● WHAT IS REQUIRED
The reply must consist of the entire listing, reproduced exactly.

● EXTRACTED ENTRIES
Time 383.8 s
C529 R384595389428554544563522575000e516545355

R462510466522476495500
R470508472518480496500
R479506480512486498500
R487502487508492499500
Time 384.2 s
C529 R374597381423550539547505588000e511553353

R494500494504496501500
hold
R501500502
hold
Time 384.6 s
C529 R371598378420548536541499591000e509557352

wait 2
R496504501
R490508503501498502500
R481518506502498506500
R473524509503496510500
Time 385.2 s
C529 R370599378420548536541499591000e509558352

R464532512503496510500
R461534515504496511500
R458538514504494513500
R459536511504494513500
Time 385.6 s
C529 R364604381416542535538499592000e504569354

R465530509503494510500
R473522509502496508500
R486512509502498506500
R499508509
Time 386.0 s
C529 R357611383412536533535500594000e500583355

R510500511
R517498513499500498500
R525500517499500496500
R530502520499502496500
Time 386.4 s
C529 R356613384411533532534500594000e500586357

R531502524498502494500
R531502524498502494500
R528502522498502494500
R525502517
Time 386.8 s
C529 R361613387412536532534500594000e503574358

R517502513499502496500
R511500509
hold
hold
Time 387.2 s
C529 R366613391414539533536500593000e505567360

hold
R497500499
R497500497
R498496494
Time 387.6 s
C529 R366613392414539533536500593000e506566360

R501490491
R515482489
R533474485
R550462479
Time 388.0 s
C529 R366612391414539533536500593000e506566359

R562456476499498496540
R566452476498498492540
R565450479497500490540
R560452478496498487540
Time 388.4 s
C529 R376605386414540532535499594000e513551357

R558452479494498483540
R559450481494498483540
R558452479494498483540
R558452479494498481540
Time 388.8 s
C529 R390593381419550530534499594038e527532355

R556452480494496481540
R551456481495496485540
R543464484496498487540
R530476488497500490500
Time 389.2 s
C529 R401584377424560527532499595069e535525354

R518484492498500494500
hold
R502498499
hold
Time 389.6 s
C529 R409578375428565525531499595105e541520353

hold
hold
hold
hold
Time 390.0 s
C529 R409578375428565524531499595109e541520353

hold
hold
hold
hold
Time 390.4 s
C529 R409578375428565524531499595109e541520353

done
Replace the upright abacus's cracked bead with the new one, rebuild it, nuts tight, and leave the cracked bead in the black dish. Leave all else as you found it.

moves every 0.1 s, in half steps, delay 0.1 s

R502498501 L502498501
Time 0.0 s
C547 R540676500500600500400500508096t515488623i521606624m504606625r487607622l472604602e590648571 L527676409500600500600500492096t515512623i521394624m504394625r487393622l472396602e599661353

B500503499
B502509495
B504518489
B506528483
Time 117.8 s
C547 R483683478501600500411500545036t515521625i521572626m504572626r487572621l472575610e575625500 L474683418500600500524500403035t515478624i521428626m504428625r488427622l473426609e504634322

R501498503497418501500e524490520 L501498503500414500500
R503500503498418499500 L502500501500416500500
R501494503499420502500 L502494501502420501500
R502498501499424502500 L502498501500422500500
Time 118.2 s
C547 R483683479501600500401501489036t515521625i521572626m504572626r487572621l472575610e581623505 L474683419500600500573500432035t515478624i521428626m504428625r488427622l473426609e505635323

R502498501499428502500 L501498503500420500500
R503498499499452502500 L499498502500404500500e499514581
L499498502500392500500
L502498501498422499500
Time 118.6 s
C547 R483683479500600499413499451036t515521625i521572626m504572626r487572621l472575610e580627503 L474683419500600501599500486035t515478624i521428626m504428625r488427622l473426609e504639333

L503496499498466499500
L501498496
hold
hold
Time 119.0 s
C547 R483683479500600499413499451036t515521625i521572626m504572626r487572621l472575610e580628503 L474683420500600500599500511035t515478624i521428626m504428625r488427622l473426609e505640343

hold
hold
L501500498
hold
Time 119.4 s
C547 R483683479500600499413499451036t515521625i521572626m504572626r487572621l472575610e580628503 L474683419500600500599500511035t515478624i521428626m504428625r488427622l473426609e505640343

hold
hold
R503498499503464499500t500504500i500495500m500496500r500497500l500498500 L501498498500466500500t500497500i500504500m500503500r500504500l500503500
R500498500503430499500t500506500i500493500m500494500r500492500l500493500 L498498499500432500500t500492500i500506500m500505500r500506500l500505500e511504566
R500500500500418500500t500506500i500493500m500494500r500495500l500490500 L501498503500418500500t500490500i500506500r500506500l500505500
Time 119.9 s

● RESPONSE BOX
Time 383.8 s
C529 R384595389428554544563522575000e516545355

R462510466522476495500
R470508472518480496500
R479506480512486498500
R487502487508492499500
Time 384.2 s
C529 R374597381423550539547505588000e511553353

R494500494504496501500
hold
R501500502
hold
Time 384.6 s
C529 R371598378420548536541499591000e509557352

wait 2
R496504501
R490508503501498502500
R481518506502498506500
R473524509503496510500
Time 385.2 s
C529 R370599378420548536541499591000e509558352

R464532512503496510500
R461534515504496511500
R458538514504494513500
R459536511504494513500
Time 385.6 s
C529 R364604381416542535538499592000e504569354

R465530509503494510500
R473522509502496508500
R486512509502498506500
R499508509
Time 386.0 s
C529 R357611383412536533535500594000e500583355

R510500511
R517498513499500498500
R525500517499500496500
R530502520499502496500
Time 386.4 s
C529 R356613384411533532534500594000e500586357

R531502524498502494500
R531502524498502494500
R528502522498502494500
R525502517
Time 386.8 s
C529 R361613387412536532534500594000e503574358

R517502513499502496500
R511500509
hold
hold
Time 387.2 s
C529 R366613391414539533536500593000e505567360

hold
R497500499
R497500497
R498496494
Time 387.6 s
C529 R366613392414539533536500593000e506566360

R501490491
R515482489
R533474485
R550462479
Time 388.0 s
C529 R366612391414539533536500593000e506566359

R562456476499498496540
R566452476498498492540
R565450479497500490540
R560452478496498487540
Time 388.4 s
C529 R376605386414540532535499594000e513551357

R558452479494498483540
R559450481494498483540
R558452479494498483540
R558452479494498481540
Time 388.8 s
C529 R390593381419550530534499594038e527532355

R556452480494496481540
R551456481495496485540
R543464484496498487540
R530476488497500490500
Time 389.2 s
C529 R401584377424560527532499595069e535525354

R518484492498500494500
hold
R502498499
hold
Time 389.6 s
C529 R409578375428565525531499595105e541520353

hold
hold
hold
hold
Time 390.0 s
C529 R409578375428565524531499595109e541520353

hold
hold
hold
hold
Time 390.4 s
C529 R409578375428565524531499595109e541520353

done
Replace the upright abacus's cracked bead with the new one, rebuild it, nuts tight, and leave the cracked bead in the black dish. Leave all else as you found it.

moves every 0.1 s, in half steps, delay 0.1 s

R502498501 L502498501
Time 0.0 s
C547 R540676500500600500400500508096t515488623i521606624m504606625r487607622l472604602e590648571 L527676409500600500600500492096t515512623i521394624m504394625r487393622l472396602e599661353

B500503499
B502509495
B504518489
B506528483
Time 117.8 s
C547 R483683478501600500411500545036t515521625i521572626m504572626r487572621l472575610e575625500 L474683418500600500524500403035t515478624i521428626m504428625r488427622l473426609e504634322

R501498503497418501500e524490520 L501498503500414500500
R503500503498418499500 L502500501500416500500
R501494503499420502500 L502494501502420501500
R502498501499424502500 L502498501500422500500
Time 118.2 s
C547 R483683479501600500401501489036t515521625i521572626m504572626r487572621l472575610e581623505 L474683419500600500573500432035t515478624i521428626m504428625r488427622l473426609e505635323

R502498501499428502500 L501498503500420500500
R503498499499452502500 L499498502500404500500e499514581
L499498502500392500500
L502498501498422499500
Time 118.6 s
C547 R483683479500600499413499451036t515521625i521572626m504572626r487572621l472575610e580627503 L474683419500600501599500486035t515478624i521428626m504428625r488427622l473426609e504639333

L503496499498466499500
L501498496
hold
hold
Time 119.0 s
C547 R483683479500600499413499451036t515521625i521572626m504572626r487572621l472575610e580628503 L474683420500600500599500511035t515478624i521428626m504428625r488427622l473426609e505640343

hold
hold
L501500498
hold
Time 119.4 s
C547 R483683479500600499413499451036t515521625i521572626m504572626r487572621l472575610e580628503 L474683419500600500599500511035t515478624i521428626m504428625r488427622l473426609e505640343

hold
hold
R503498499503464499500t500504500i500495500m500496500r500497500l500498500 L501498498500466500500t500497500i500504500m500503500r500504500l500503500
R500498500503430499500t500506500i500493500m500494500r500492500l500493500 L498498499500432500500t500492500i500506500m500505500r500506500l500505500e511504566
R500500500500418500500t500506500i500493500m500494500r500495500l500490500 L501498503500418500500t500490500i500506500r500506500l500505500
Time 119.9 s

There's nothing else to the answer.